今日の事を思い出したのか、イリーヴァは何だか怖がっている様にも見える。


まあ、誰しも初めてはそんなもんだ。

ここは優しく接しておくか。


「初めては誰でも怖いから……そういうもの」

「そういう事じゃなくて」

「私は恐怖を克服して吹っ切れただけ。
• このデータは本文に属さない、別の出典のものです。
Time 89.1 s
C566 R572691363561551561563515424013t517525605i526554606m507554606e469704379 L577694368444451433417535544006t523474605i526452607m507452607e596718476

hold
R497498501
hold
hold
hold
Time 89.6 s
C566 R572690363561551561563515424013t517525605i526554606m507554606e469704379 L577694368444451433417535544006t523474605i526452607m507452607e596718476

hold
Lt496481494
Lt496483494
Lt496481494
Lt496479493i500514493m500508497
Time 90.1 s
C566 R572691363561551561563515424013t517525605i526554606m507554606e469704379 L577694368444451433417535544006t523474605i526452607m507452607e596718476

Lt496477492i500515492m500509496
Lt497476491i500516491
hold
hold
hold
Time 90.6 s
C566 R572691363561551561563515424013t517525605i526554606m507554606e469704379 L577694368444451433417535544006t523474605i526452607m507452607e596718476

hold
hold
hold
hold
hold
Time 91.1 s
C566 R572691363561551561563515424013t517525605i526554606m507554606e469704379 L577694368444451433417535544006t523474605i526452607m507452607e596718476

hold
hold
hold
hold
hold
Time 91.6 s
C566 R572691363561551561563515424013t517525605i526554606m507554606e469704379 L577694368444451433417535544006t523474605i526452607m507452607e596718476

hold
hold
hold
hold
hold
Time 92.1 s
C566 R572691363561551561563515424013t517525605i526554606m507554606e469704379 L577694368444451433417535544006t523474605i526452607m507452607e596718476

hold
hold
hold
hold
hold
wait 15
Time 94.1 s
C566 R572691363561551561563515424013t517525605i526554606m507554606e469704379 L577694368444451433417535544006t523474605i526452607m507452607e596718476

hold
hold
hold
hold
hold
変わってしまった様に見えるかもしれないけれど、今まで怖くてできなかった事を勇気を出して行えるようになっただけで、私は私」

「そう……なの……?」

「だから、イリーヴァも今は怖いかもしれないけれど、勇気を持って一歩踏み出せばきっと……」


上手く繋げられたか……?

変わっていないなんて真っ赤な嘘。

本当は中身がごっそり変わっているのだからな。


入れ替わってしまった体の方は上手くやっているだろうか?

少なくとも色恋沙汰に巻き込まれるような歳ではないが……。

今は無事でいてくれる事を祈るしかないのが辛い。


「そう……オリッシュはオリッシュなのね。でも、どうして私にそんなに優しくしてくれるの……?」


疑う様にイリーヴァは質問してきた。